JSC Ziraat Bank Uzbekistan, as a strategic partner for ICD, brings a wealth of experience and expertise to the table. As a prominent commercial bank with foreign capital, JSC Ziraat Bank Uzbekistan has a strong track record of supporting SMEs and promoting economic development. The bank’s partnership with ICD further underscores its commitment to advancing the private sector in Uzbekistan and its dedication to supporting the country’s economic growth.

ICD, for its part, is a leading multilateral development financial institution that focuses on supporting the economic development of its member countries through the provision of finance and advisory services to private sector enterprises. By partnering with JSC Ziraat Bank Uzbekistan, ICD is furthering its mission of promoting economic development and fostering entrepreneurship in Uzbekistan and across the Islamic world.

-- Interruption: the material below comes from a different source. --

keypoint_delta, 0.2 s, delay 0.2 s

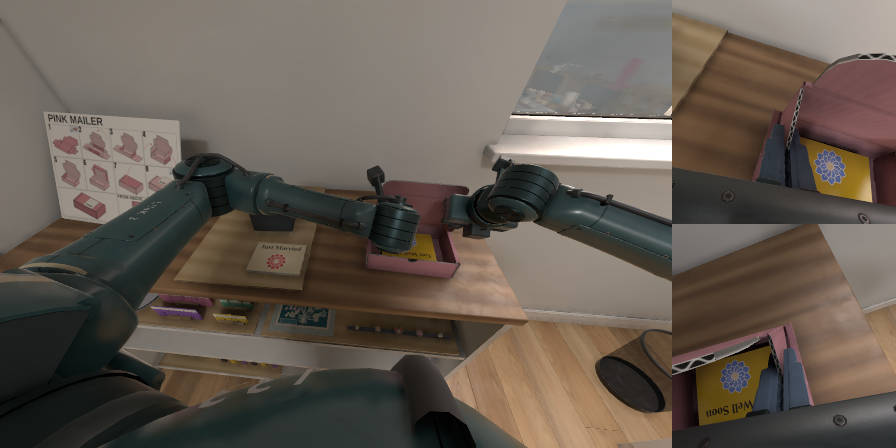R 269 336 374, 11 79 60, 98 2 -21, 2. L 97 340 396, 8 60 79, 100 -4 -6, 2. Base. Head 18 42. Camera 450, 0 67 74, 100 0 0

The LoF facility provided by ICD to JSC Ziraat Bank Uzbekistan is just one example of the many initiatives that the two entities are undertaking to support SMEs in Uzbekistan. In addition to providing financial support, the partnership between ICD and JSC Ziraat Bank Uzbekistan will also include capacity-building initiatives and technical assistance programs to help SMEs succeed in today’s competitive business environment.

Overall, the partnership between ICD and JSC Ziraat Bank Uzbekistan represents a significant step forward in supporting SMEs and fostering economic growth in Uzbekistan. By working together, these two institutions are helping to create a more vibrant and dynamic private sector in Uzbekistan, which will ultimately benefit the country’s economy and its people. The collaboration between the Islamic Corporation for the Development of the Private Sector (ICD) and JSC Ziraat Bank Uzbekistan is expected to have a far-reaching impact on the private sector in Uzbekistan.